The incompleteness of his theory is doubtless the explanation of his work having suffered neglect at the hands of the academic world. Nevertheless he had carried his theory far enough to lead him to a practical recommendation, which may carry with it the essence of what is needed, though it is not feasible in the form in which he proposed it. He argues that the growth of real capital is held back by the money-rate of interest, and that if this brake were removed the growth of real capital would be, in the modern world, so rapid that a zero money-rate of interest would probably be justified, not indeed forthwith, but within a comparatively short period of time. Thus the prime necessity is to reduce the money-rate of interest, and this, he pointed out, can be effected by causing money to incur carrying-costs just like other stocks of barren goods. This led him to the famous prescription of 'stamped' money, with which his name is chiefly associated and which has received the blessing of Professor Irving Fisher.

According to this proposal currency notes (though it would clearly need to apply as well to some forms at least of bank-money) would only retain their value by being stamped each month, like an insurance card, with stamps purchased at a post office. The cost of the stamps could, of course, be fixed at any appropriate figure. According to my theory it should be roughly equal to the excess of the money-rate of interest (apart from the stamps) over the marginal efficiency of capital corresponding to a rate of new investment compatible with full employment. The actual charge suggested by Gesell was 1 per mil. per week, equivalent to 5.2 per cent per annum. This would be too high in existing conditions, but the correct figure, which would have to be changed from time to time, could only be reached by trial and error.
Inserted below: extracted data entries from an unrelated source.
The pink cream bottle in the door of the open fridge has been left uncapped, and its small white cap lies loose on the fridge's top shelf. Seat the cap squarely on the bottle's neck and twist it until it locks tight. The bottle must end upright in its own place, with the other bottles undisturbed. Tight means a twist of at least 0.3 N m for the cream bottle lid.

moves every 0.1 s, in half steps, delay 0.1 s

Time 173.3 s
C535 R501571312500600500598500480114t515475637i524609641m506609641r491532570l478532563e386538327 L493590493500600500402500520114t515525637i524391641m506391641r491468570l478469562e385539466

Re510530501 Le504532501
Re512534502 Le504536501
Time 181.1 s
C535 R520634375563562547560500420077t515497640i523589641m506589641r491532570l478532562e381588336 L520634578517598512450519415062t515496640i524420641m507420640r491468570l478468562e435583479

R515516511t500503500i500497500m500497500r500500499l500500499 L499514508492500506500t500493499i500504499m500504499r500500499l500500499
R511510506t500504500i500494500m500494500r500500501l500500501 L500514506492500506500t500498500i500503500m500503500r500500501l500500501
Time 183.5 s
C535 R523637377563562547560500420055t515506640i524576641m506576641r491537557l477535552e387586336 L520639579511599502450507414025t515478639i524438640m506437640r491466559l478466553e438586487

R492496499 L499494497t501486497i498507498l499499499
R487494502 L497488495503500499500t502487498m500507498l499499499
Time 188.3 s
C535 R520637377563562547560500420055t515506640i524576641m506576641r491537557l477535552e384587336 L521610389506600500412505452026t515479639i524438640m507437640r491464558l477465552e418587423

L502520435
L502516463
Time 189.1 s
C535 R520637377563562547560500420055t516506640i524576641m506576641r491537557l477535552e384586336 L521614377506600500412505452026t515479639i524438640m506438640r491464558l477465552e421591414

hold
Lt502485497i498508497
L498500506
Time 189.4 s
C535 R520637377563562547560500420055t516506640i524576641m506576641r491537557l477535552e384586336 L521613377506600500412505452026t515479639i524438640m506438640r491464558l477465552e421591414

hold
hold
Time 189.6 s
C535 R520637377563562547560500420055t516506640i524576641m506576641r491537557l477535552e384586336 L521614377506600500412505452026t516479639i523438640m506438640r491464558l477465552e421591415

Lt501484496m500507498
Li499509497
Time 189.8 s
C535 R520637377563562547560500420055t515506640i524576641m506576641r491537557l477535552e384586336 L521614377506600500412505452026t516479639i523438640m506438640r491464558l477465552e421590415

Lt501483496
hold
The idea behind stamped money is sound. It is, indeed, possible that means might be found to apply it in practice on a modest scale. But there are many difficulties which Gesell did not face. In particular, he was unaware that money was not unique in having a liquidity-premium attached to it, but differed only in degree from many other articles, deriving its importance from having a greater liquidity-premium than any other article. Thus if currency notes were to be deprived of their liquidity-premium by the stamping system, a long series of substitutes would step into their shoes - bank-money, debts at call, foreign money, jewellery and the precious metals generally, and so forth. As I have mentioned above, there have been times when it was probably the craving for the ownership of land, independently of its yield, which served to keep up the rate of interest; - though under Gesell's system this possibility would have been eliminated by land nationalisation.